I’ve got one more story about my dad’s unshakable spirit. One time, during college, I was visiting home. It was a hot summer and we were in his car, stopped at a red light with the air conditioning blasting. My dad reached into his glovebox and pulled out a red clown nose. He wore it like it was nothing, and I asked what he was doing. “Just act normal,” he said with mischief flashing in his eyes. We sat there waiting at the light, my dad in his clown nose, and me mystified. It wasn’t long before a group of high school kids in a nearby car spotted us and cracked into laughter.

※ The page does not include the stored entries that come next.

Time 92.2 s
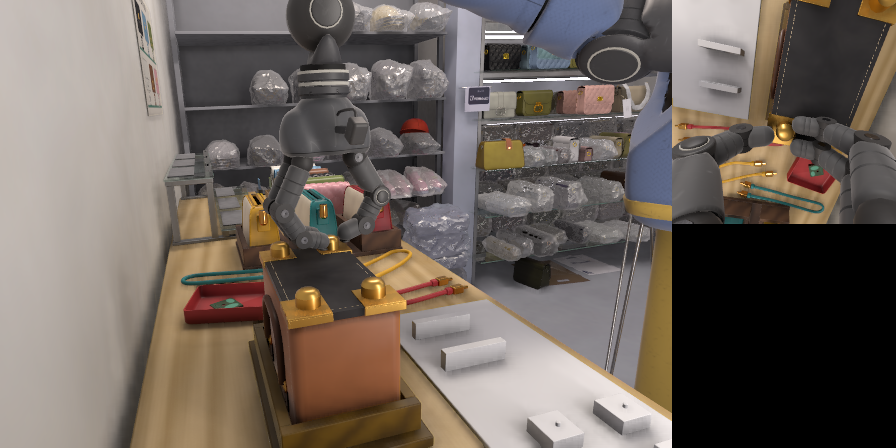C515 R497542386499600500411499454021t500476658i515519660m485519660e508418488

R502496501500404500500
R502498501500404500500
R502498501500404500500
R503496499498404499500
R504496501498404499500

When the light turned green, my dad smiled and put the clown nose away, revealing a secret stash of costumes in the glovebox; wigs, hats, glasses. I felt like I was discovering a secret side of my dad. How had I lived this long and never known that he turned his Toyota into a theater at stoplights? I loved bearing witness to this playful side of him so much that i bought my dad a “Fat Bastard” hat from Ireland with red hair hanging beneath it, to add to his glovebox collection. My dad could really turn a dull day bright, and he refused to let life get him down.

On the table next to where he ate breakfast every morning sits a quote that he admired by Groucho Marx it reads “Growing old is something you do if you’re lucky.” My dad was lucky, for living so many years beyond his double lung transplant, I’m lucky that he was my dad because he was a fantastic dad, and heaven is lucky to have my dad now. I hope he’s up there shaking his hips, singing songs with Elvis and making all the angles laugh. Rest In Peace dad. I love you.